En la medida que cultivamos la modestia, nos es cada vez más fácil aprender de las equivocaciones que cometemos, comprendiendo que los errores son necesarios para seguir creciendo y evolucionando. De pronto ya no sentimos la necesidad de discutir, imponer nuestra opinión o tener la razón. Gracias a esta cualidad, cada vez gozamos de mayor predisposición para escuchar nuevos puntos de vista, incluso cuando se oponen a nuestras creencias. En paralelo, sentimos más curiosidad por explorar formas alternativas de entender la vida que ni siquiera sabíamos que existían. Y cuanto más indagamos, mayor es el reconocimiento de nuestra ignorancia, vislumbrando claramente el camino hacia la sabiduría.

PARA CULTIVAR LA MODESTIA
LIBRO
‘El prozac de Séneca’. Clay Newman. (Debolsillo)

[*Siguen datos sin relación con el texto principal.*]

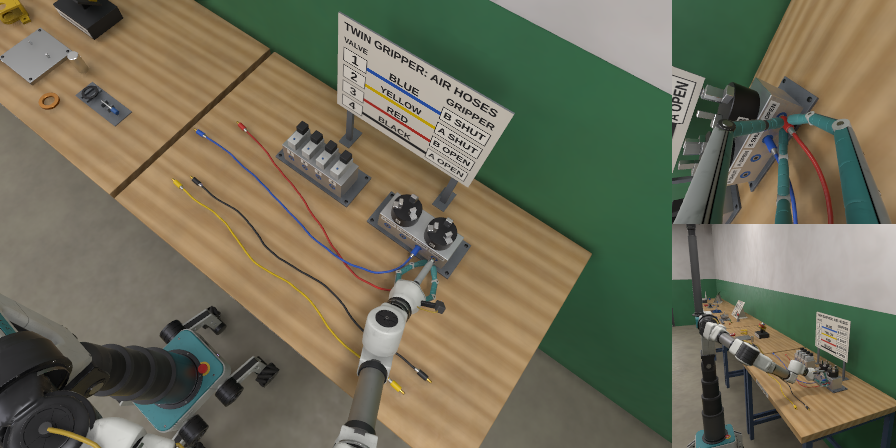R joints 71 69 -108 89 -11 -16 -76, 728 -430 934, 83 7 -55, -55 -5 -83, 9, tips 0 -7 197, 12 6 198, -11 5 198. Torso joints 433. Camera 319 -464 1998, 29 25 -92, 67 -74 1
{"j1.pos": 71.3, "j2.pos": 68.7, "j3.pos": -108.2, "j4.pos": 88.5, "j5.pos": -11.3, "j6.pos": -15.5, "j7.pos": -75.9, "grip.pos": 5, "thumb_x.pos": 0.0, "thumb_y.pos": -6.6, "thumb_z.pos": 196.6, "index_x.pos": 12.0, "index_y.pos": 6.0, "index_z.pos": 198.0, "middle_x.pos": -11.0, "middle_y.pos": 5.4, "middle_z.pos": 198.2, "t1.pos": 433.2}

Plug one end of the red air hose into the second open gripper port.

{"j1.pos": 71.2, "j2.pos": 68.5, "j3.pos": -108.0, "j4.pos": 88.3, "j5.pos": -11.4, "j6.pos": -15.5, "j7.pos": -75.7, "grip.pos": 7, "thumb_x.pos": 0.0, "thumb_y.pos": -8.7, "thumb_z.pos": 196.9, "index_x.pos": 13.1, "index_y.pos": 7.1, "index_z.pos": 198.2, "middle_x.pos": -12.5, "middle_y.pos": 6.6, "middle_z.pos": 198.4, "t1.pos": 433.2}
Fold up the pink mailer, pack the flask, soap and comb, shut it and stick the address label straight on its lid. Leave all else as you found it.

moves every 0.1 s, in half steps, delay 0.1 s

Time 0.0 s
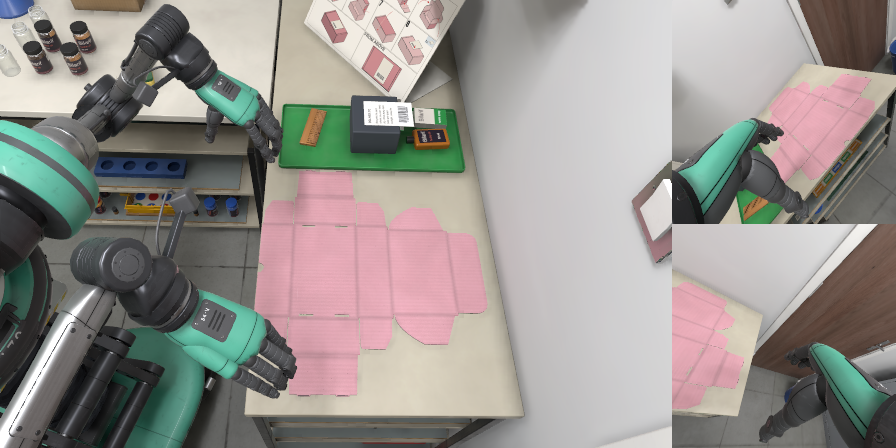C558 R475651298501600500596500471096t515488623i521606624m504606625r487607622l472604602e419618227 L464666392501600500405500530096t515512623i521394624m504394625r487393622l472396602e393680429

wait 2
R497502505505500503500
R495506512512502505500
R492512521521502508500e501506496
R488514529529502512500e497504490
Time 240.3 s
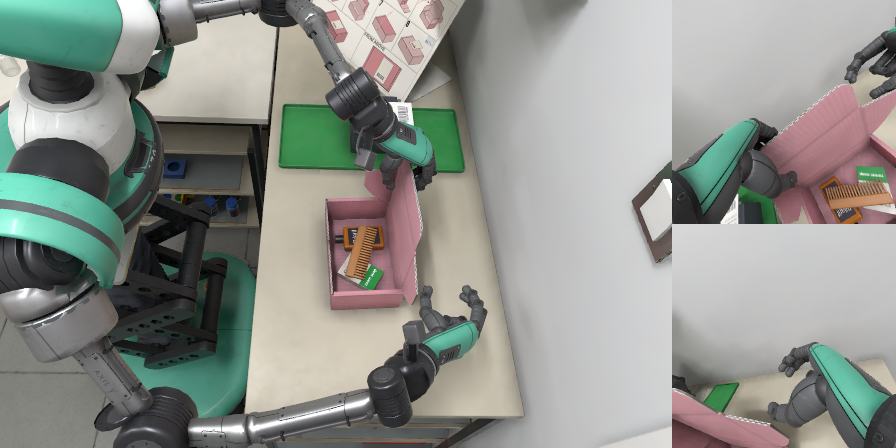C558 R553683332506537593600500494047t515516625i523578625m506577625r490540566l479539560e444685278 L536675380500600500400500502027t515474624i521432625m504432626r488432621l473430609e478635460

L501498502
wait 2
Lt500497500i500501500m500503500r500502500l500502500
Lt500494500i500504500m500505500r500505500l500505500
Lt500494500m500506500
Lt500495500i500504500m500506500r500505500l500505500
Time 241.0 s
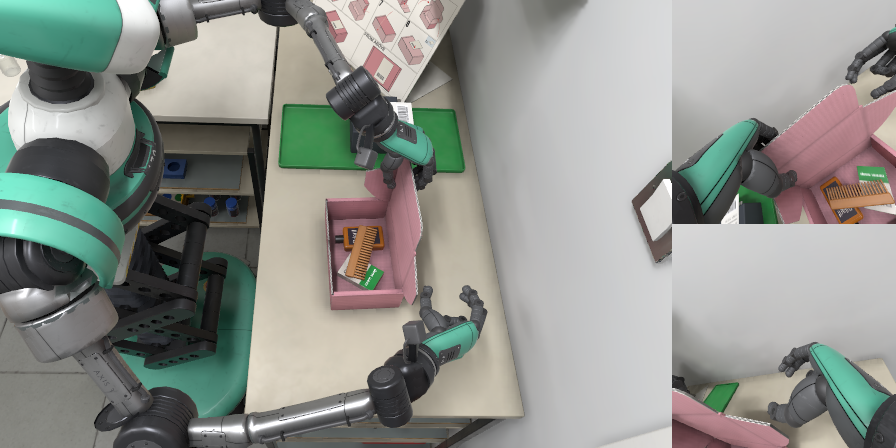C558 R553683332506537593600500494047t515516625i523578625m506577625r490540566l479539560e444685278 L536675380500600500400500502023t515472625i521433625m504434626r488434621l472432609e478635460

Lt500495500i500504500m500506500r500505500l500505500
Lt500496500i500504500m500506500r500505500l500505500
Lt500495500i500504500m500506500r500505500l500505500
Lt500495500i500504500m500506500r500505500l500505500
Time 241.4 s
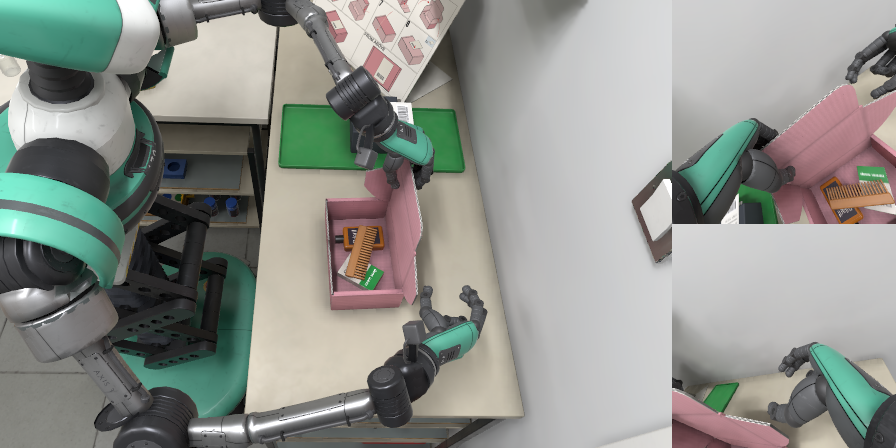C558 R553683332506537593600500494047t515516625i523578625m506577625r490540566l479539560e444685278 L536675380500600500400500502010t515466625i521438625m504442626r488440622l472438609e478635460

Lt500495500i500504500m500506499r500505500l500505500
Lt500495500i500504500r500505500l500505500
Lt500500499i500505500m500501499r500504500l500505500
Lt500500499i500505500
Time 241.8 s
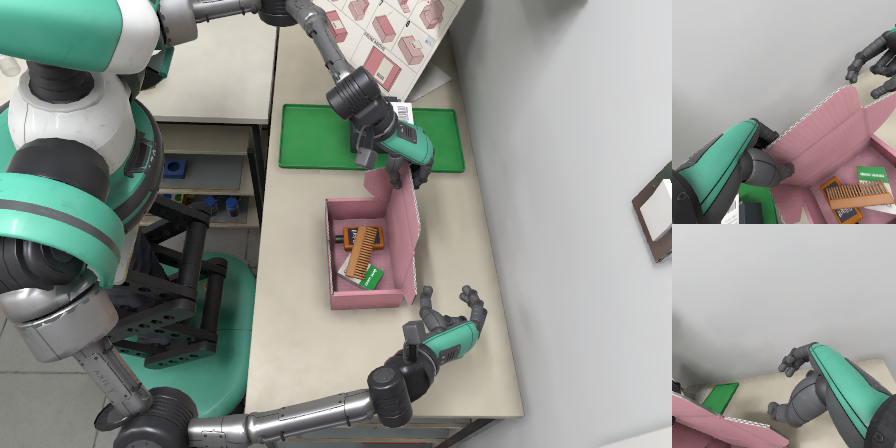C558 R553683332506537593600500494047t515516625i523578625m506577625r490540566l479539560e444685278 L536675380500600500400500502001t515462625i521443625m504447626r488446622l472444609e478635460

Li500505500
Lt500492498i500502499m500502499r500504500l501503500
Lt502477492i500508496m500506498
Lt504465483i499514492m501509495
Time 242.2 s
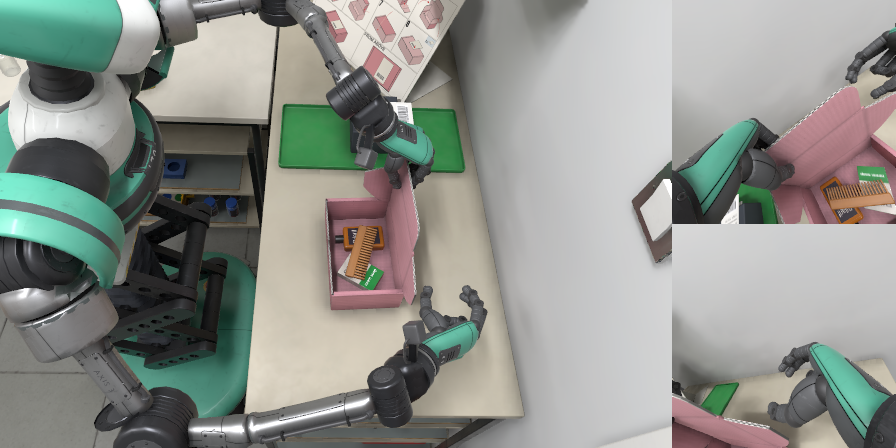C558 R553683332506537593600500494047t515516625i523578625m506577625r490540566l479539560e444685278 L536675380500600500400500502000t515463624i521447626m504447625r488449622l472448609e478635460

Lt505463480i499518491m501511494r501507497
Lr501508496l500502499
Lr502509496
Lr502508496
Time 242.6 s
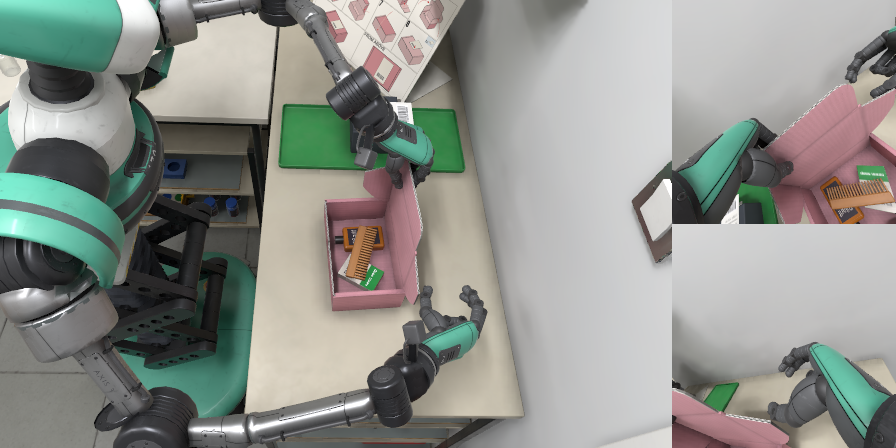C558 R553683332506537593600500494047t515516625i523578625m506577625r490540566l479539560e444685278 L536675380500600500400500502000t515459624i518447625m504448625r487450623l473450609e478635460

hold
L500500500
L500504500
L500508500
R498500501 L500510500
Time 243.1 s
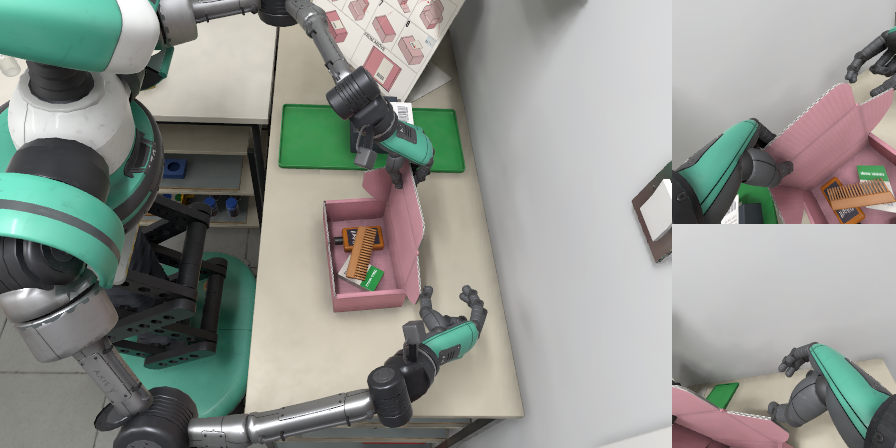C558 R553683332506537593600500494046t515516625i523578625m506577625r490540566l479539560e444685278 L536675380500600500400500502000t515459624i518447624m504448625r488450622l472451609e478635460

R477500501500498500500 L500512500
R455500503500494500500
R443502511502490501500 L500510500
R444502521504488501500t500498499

Concebido como un medicamento para el alma, este libro promueve la filosofía estoica para afrontar los problemas de la vida cotidiana. En vez de aliviar los síntomas por medio de pastillas, este autor nos invita a cultivar la sabiduría que erradica de raíz el sufrimiento.
PELÍCULA
‘Siete años en el Tíbet’. Jean-Jacques Annaud

Relata los años que el famoso escalador austriaco Heinrich Harrer pasó en el Tíbet. Y de cómo sus valores y aspiraciones occidentales fueron desvaneciéndose tras conocer al actual Dalái Lama y los fundamentos filosóficos del budismo.